I haven't seen you saying machine learning as applied to autonomous vehicles may have problems that may not be solvable. If that is what you believe then I won't argue.
 
You display great almost messianic confidence in machine learning kabbes, I have seen you state this before, yet there are others on this same thread saying that autonomous vehicles will initially be restricted to safe predictable roads and not operate outside those zones. Why do you think this view is there?
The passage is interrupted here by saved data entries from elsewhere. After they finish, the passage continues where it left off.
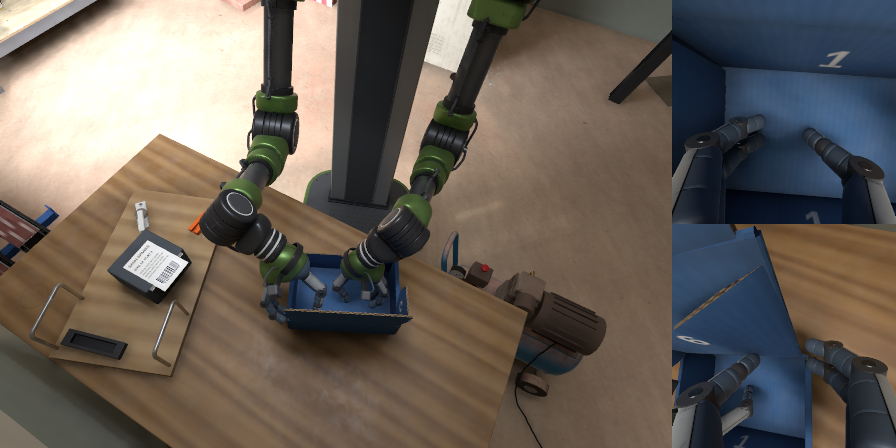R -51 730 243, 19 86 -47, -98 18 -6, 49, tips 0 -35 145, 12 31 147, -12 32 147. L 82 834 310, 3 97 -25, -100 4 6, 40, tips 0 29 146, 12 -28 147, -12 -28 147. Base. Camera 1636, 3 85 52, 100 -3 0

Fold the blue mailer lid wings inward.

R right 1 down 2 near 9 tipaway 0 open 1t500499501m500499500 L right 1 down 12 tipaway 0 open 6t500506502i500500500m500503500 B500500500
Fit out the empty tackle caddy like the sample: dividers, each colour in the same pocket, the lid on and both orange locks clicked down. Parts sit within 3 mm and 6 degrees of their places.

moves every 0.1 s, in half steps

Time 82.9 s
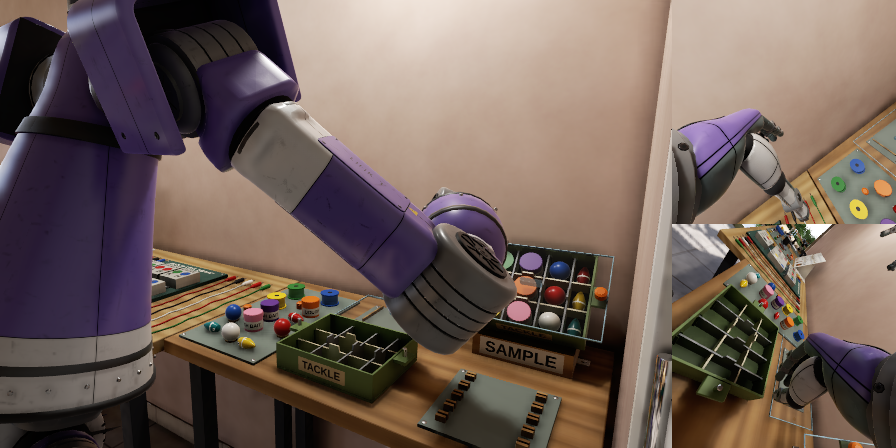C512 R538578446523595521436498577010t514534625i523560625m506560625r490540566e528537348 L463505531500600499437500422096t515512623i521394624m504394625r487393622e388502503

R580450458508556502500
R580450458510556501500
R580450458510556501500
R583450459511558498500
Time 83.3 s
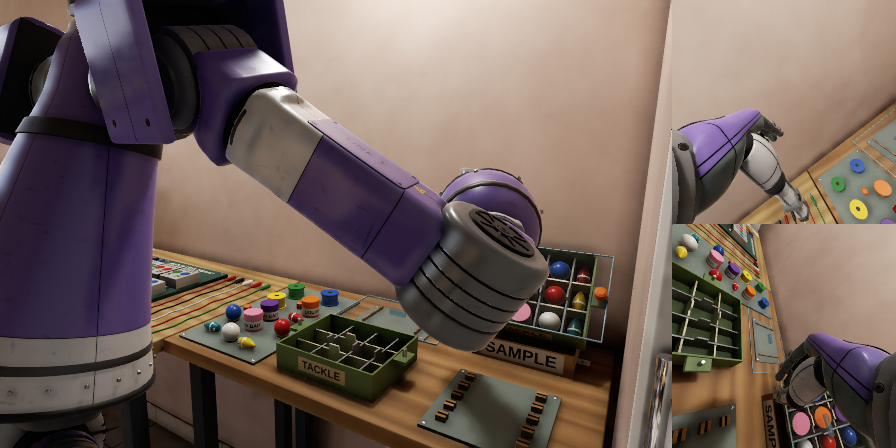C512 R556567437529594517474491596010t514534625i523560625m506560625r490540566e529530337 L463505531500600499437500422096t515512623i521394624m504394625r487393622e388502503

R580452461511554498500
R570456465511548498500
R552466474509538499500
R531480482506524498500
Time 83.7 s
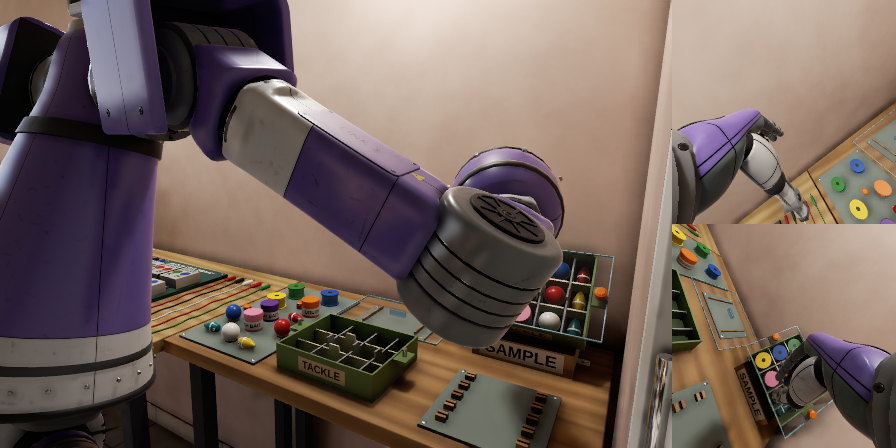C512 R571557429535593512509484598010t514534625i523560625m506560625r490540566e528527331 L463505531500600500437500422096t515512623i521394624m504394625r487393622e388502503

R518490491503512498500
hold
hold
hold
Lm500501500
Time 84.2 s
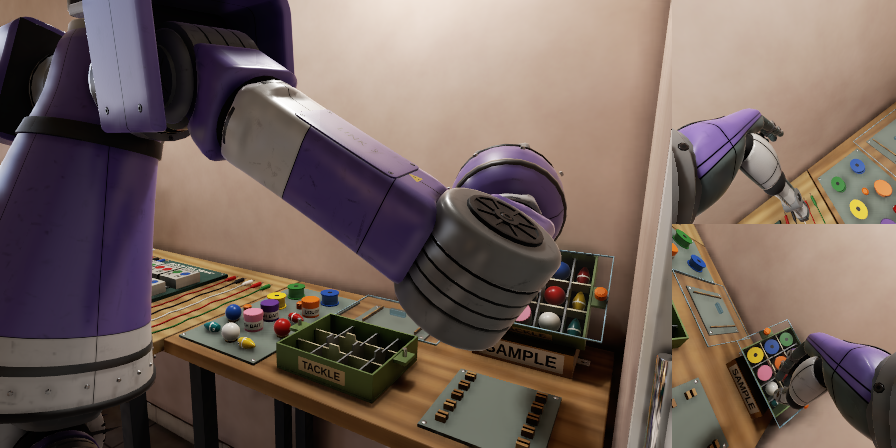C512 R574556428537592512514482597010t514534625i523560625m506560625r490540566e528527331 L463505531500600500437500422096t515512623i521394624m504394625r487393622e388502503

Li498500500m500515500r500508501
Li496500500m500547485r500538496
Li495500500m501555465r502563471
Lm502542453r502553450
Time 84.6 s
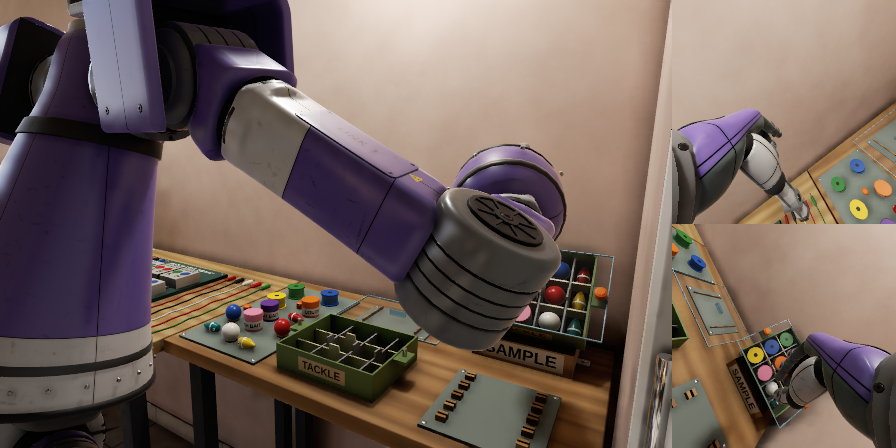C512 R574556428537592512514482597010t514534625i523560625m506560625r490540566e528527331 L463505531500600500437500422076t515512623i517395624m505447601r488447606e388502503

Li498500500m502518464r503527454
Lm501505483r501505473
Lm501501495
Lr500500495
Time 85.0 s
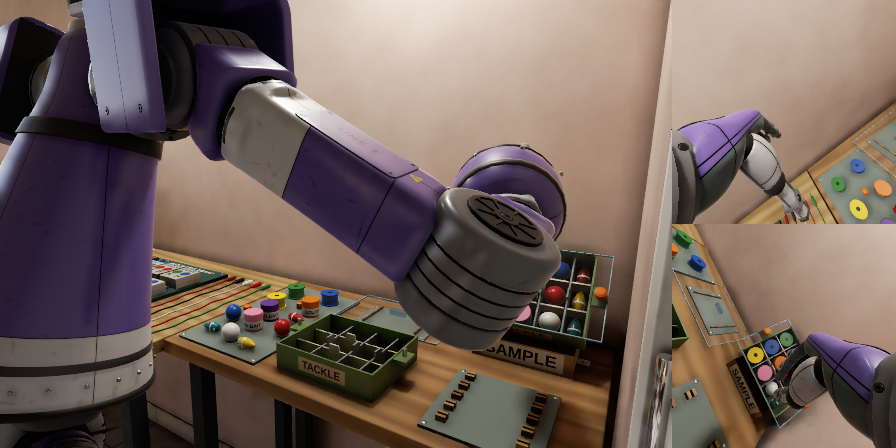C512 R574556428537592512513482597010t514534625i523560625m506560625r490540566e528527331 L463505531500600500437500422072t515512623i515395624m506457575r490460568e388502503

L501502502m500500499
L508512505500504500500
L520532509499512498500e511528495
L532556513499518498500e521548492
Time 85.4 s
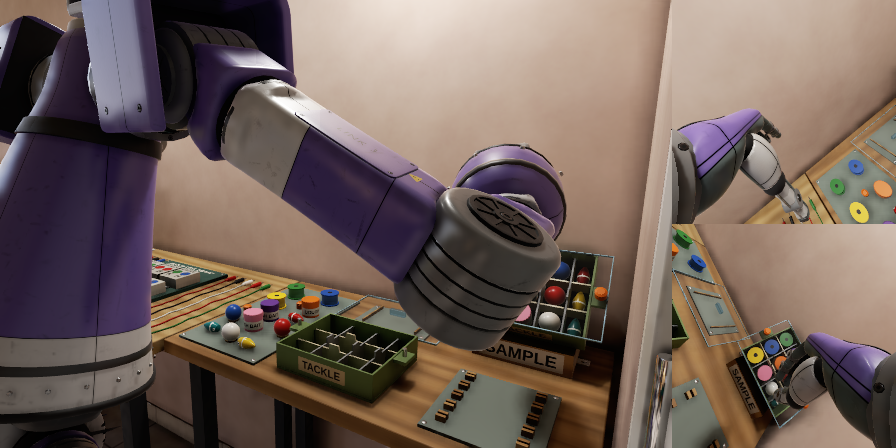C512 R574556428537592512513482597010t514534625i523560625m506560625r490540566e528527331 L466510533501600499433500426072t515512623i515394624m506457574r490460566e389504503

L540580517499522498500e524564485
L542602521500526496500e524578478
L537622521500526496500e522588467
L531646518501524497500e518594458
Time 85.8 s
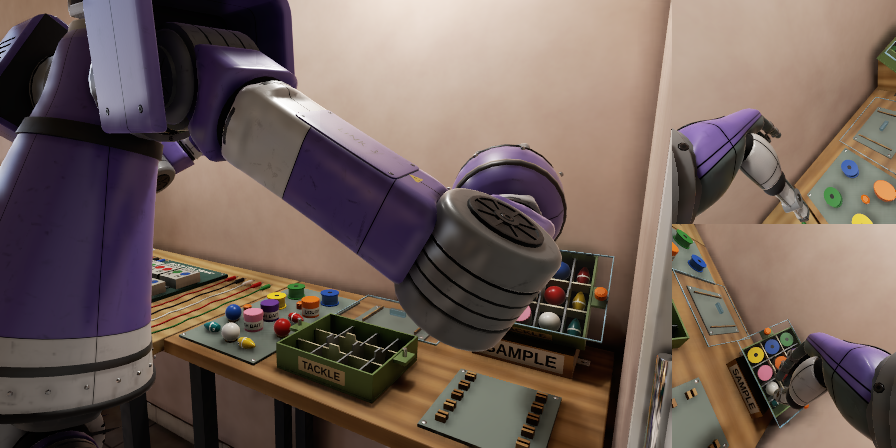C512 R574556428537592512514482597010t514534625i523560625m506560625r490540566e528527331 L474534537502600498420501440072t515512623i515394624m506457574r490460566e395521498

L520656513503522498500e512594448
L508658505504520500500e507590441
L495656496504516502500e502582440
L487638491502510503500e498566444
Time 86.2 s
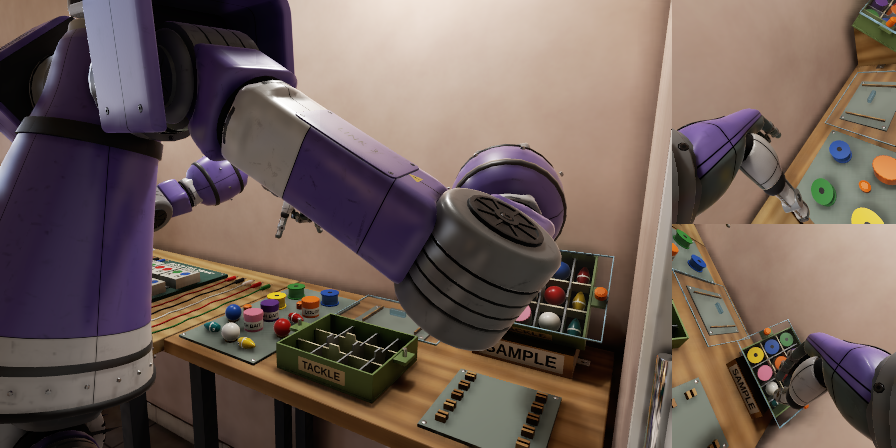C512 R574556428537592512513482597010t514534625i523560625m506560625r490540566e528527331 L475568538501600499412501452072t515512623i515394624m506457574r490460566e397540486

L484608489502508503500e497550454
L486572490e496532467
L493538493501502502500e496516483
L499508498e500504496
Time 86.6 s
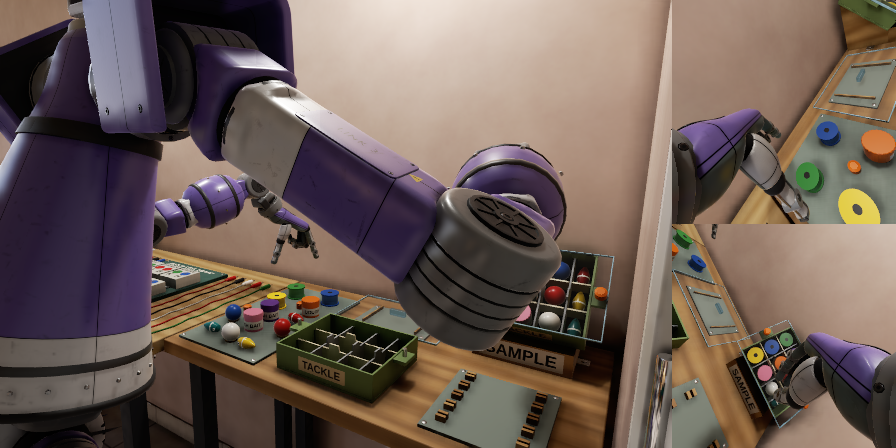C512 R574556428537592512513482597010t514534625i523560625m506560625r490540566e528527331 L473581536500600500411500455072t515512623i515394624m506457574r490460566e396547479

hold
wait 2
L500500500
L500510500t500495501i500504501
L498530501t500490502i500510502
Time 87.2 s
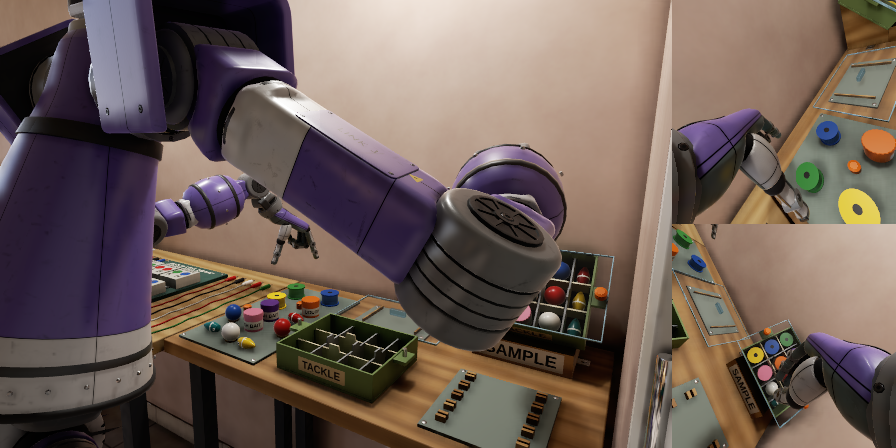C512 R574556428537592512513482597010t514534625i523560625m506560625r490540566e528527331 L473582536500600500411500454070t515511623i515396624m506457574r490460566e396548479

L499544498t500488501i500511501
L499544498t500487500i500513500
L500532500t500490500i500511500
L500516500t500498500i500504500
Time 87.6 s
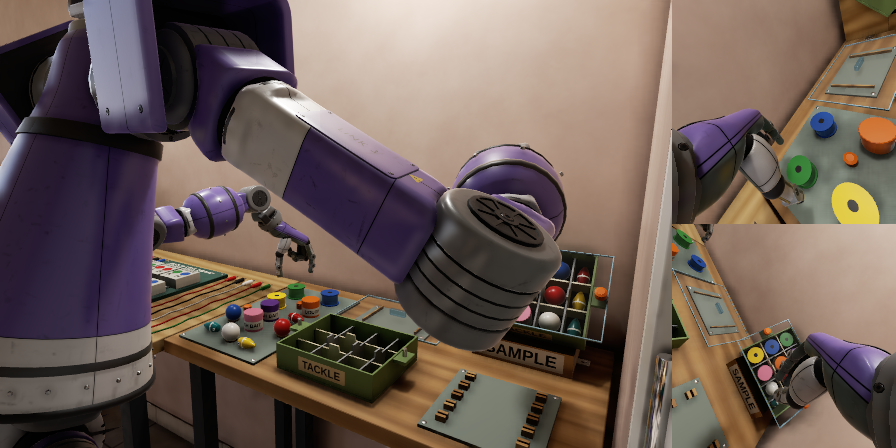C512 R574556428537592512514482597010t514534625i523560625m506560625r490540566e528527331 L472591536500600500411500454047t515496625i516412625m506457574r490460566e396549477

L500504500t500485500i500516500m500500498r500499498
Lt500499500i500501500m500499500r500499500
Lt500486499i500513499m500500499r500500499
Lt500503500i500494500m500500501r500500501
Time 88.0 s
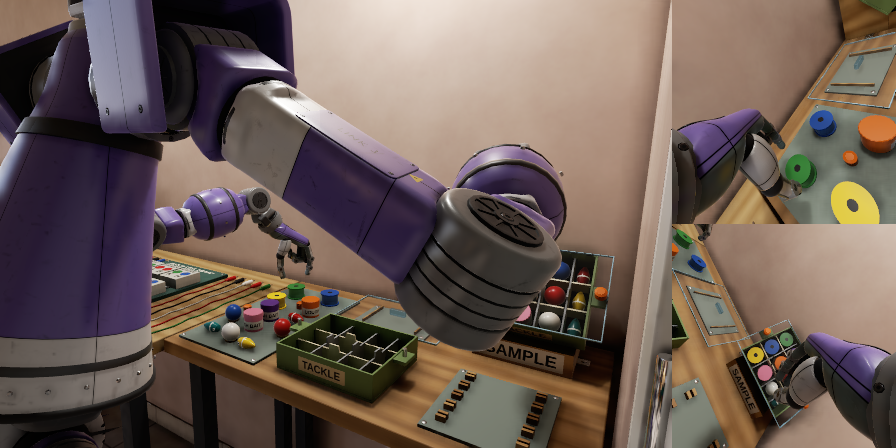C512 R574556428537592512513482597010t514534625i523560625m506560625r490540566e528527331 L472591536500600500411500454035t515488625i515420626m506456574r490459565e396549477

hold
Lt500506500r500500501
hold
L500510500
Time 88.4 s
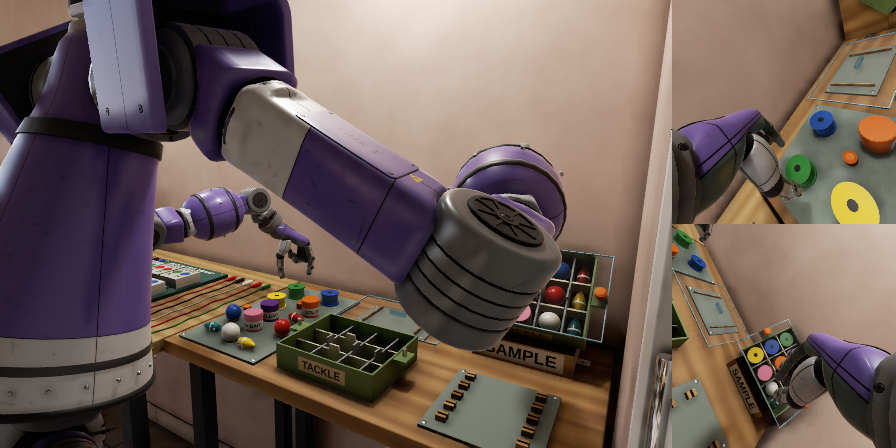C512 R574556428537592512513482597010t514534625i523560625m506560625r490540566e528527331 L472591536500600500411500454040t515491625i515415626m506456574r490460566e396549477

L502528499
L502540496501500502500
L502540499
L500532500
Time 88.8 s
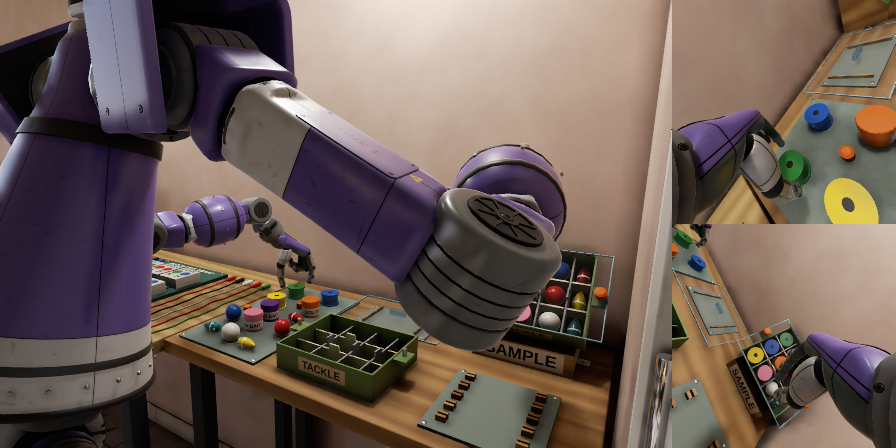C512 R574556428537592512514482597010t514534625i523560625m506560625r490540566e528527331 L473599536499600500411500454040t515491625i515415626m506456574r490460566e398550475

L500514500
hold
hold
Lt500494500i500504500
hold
For me, that is an initial step - one we are seeing in arizona/new mexico. It makes sense - you can remove a variable and get the things working in good weather and develop onwards from there to cope with more weather conditions. The step is part of the machine learning that needs to be done. It's not a lack of confidence in machine learning that makes me say there will be initial stages on easy roads (whether that is easy because of the weather, or motorways because of the simplicity, or small fixed routes/areas in towns/cities which have been heavily mapped and are clear of any known situations auto cars have trouble with), but because this provides a space for machines to learn basics before moving on to more complicated situations. Kind of like how we do it.
 
My point is: why are we tackling the automation of cars with their very complex environments, before we tackle trains, which are arguably in a much more controlled environment, no steering for example?
Because the vast majority of people traveling in trains don't drive them, and are quite happy to split the cost of paying someone else to do it.
 
Will autonomous cars be able to spot things like personal plates or Audi badges and know to give those cars a bit more space/caution in anticipation of bad driving/entitlement issues?